MemSQL Database Backup Takes up Twice the Amount of Reported Disk Usage under MemSQL Studio

Hey all,

I don’t know if this is very simple solution that I missed elsewhere, but I’m currently running a setup with 1 master aggregator and 1 leaf node, with high availability off. MemSQL Studio reports the total disk usage as 1.6 TB, yet whenever I backup the database, it ends up taking twice the space > 3 TB.

Is there a redundancy setting I can disable somewhere, so that this database backup size only ends up as 1.6 TB? This would actually help us save time, as we don’t own extra SSDs in the >= 3TB range.

Thanks

Are you using columnstores or rowstores?

And where are you seeing the size of the backup?

Hey Hanson, sorry for delay, just now getting back to this topic.

The majority of my database (now 1.83 TB) are columnstore tables, while my rowstore data accounts for at most 1.1 GB. I am viewing the approximate database size within the MemSQL Studio dashboard.

Below is what’s displayed on my dashboard, whereas my actual disk usage accounts for now 5.8 TB. I’ve verified the only contents of this hard drive RAID array is the MemSQL database.

  • Is there a way to clear any possible duplicate data, further reducing the actual disk size of my database?
  • Is there a need for 24 partitions?

What do you get as a result for this?

select @@redundancy_level;

The number of partitions shouldn’t have a significant impact on database and backup data space usage, given the size of your data.

And are you sure you are only storing a single backup?

MySQL [(none)]> select @@redundancy_level;
+--------------------+
| @@redundancy_level |
+--------------------+
|                  1 |
+--------------------+

And yes, I just restored this backup onto a new server. This single database is reporting 1.83 TB of usage while also consuming 5+ TB, and there are no database backup files in the [memsql-node-path]/data directory.

So two machines are hosting this database backup, as MemSQL Studio on both display 1.83 TB.
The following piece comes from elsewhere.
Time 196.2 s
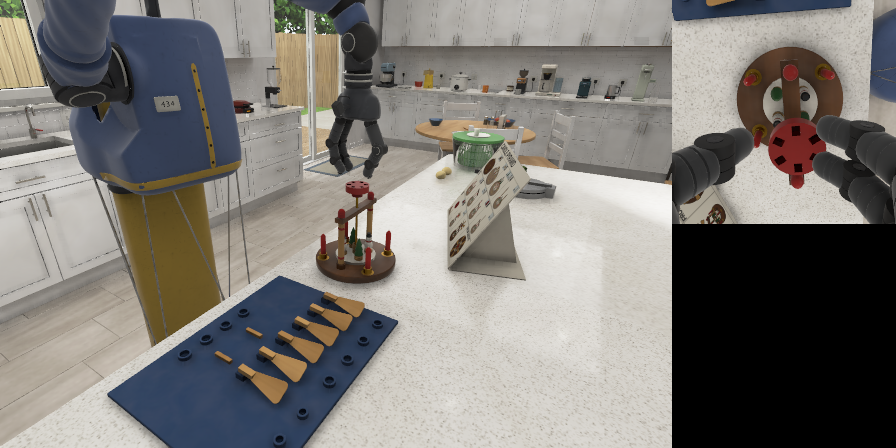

Our engineer says that even with redundancy 2, we only back up the master partition, and the backup should be of size comparable to the DB, not double. I don’t have a next step to offer you at this point. If you’re a paying customer, you can file a support ticket.

No problem, thanks Hanson. The bulk of my data comes from the [leaf-path]/data/blobs directory, yet I’m starting to think perhaps the way I’m creating columnstore shards may also have something to do with the larger than expected database.